The THIRTY YEARS war on cancer, Daniel DiMaio, M.D., Ph.D.
As published in The Hartford Courant on September 27, 2007
For Immediate Release
Date: 9/27/07
Contact: Renee Gaudette, (203) 436-8533 or renee.gaudette@yale.edu
More than thirty years ago, the National Cancer Institute declared War on Cancer. How is the war going? The forecasts of an easy fight and an early victory were wildly optimistic, but there have been some stunning successes. We have learned how to manipulate and study cells and DNA, resulting in a rich, if still incomplete, understanding of the molecular and cellular basis of cancer. We have discovered the genes that cause cells to become cancers, and we have uncovered the biochemical pathways controlled by these genes. We have identified environmental carcinogens and behaviors that increase our cancer risk, and we have discovered viral and bacterial causes of cancer. Recent years have seen the development of highly effective and specific drugs that attack the molecular machinery of cancer, such as Herceptin for breast cancer and Gleevec for some forms of leukemia and other cancers. In some cases, the most effective treatment can even be predicted by genetic analysis of a patient’s tumor. Improvements in technology allow the diagnosis of cancer at progressively earlier and more treatable stages, resulting in improved survival. Successful vaccination and antibiotic treatment strategies have been instituted that prevent cancers caused by certain infectious agents. For the first time, rates of cancer mortality in the United States are dropping.
Despite these evident successes, progress has not been rapid and the war is not yet won. We are fighting against strong demographic currents. Cancer predominantly strikes older people, and more and more people are surviving into the years of peak cancer risk as the population ages due to the prevention of premature deaths from various other causes. The epidemic of obesity and the continuing scourge of tobacco use also hinder efforts to prevent cancer. There are also many different types of cancer, and preventive measures and treatments that are effective against one type are often ineffective against another. Fortunately, despite this complexity, there are some principles that apply to a broad array of cancers, and molecular studies reveal that the same pathways are aberrant in many different cancers. These findings suggest that we are on the verge of developing general strategies that may form the basis of effective approaches for the prevention and treatment of many types of cancer.

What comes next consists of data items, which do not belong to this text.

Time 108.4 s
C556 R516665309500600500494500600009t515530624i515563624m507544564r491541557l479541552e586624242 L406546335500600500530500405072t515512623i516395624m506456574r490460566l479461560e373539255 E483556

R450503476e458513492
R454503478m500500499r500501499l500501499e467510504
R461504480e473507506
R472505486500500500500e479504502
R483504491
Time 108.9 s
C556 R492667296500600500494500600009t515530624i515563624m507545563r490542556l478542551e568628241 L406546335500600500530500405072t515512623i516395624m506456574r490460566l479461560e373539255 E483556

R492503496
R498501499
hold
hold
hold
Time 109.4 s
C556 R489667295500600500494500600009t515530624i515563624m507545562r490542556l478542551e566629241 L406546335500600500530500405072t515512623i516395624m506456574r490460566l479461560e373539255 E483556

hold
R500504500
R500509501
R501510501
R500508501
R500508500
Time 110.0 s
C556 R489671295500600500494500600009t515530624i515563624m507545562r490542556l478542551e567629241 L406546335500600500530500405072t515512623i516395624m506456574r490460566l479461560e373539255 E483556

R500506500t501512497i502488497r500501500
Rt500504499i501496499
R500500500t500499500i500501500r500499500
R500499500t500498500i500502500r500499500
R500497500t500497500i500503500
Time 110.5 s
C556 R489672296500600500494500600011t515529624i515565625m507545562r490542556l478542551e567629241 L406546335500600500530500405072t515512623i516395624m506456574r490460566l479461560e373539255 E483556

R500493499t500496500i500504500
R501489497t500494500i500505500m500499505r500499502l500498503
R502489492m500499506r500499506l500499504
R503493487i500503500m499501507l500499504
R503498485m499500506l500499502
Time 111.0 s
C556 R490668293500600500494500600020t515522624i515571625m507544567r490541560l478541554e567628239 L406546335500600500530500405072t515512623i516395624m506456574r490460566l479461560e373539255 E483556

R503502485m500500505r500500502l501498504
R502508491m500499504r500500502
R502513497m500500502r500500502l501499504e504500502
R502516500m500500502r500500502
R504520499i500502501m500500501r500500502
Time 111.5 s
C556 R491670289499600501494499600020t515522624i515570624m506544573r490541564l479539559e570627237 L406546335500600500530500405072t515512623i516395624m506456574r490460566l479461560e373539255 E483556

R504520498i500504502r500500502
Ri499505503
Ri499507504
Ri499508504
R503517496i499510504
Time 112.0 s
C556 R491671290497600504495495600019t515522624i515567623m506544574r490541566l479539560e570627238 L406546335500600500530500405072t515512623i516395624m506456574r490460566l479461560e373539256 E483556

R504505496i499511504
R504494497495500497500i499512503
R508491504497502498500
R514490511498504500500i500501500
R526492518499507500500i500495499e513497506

So where are we in the War on Cancer? We are closer to Normandy than we are to Pearl Harbor. The early defeats are behind us, we have identified the vulnerabilities of our enemies, we have mobilized and armed a great force and are developing a winning strategy, and final victory is within grasp. It is thus surprising and disheartening that Congress is considering a paltry 1.5% increase in the budget for the National Cancer Institute, which funds the vast majority of cancer research in the United States. This budget proposal does not even keep up with inflation and is thus, in effect, a reduction in funding. This level of funding would represent a major set-back in the battle against cancer, one that will prolong the war.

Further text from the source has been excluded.